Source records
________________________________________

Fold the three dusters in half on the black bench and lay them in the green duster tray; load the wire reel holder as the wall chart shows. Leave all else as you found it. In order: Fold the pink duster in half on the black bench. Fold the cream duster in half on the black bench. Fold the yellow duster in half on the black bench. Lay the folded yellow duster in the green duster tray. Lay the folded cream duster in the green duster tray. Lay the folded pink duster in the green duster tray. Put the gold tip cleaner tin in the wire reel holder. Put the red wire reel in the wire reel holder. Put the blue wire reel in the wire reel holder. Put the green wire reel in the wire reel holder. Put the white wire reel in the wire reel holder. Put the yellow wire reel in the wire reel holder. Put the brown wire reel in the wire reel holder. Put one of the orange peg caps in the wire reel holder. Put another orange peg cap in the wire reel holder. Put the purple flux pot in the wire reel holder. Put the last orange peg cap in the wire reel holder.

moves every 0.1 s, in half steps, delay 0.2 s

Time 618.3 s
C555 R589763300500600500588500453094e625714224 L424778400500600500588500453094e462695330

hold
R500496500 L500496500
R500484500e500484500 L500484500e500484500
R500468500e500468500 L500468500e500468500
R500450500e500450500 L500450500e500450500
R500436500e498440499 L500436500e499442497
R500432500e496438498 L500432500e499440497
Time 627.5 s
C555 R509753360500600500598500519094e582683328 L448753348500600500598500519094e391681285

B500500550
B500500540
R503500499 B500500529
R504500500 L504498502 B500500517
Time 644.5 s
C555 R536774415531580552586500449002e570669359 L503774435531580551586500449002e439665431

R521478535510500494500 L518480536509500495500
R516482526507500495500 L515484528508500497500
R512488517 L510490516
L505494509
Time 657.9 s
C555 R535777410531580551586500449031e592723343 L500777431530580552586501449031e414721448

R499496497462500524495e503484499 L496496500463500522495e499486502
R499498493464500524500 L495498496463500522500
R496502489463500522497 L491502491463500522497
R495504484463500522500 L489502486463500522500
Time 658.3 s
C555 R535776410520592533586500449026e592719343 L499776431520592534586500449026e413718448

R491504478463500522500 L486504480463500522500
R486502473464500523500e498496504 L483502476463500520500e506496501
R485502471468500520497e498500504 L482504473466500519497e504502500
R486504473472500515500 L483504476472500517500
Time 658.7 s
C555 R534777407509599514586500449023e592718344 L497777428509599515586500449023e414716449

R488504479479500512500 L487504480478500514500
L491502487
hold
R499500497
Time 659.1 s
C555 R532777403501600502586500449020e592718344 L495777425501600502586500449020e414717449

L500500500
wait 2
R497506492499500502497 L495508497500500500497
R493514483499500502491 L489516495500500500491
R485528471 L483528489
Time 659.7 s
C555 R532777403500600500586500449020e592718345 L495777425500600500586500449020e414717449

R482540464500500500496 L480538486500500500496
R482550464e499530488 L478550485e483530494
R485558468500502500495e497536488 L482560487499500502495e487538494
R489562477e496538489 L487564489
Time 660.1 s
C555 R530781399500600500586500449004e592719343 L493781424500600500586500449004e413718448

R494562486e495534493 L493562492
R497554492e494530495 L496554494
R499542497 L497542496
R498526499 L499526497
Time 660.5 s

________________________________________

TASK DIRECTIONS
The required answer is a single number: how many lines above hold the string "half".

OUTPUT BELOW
2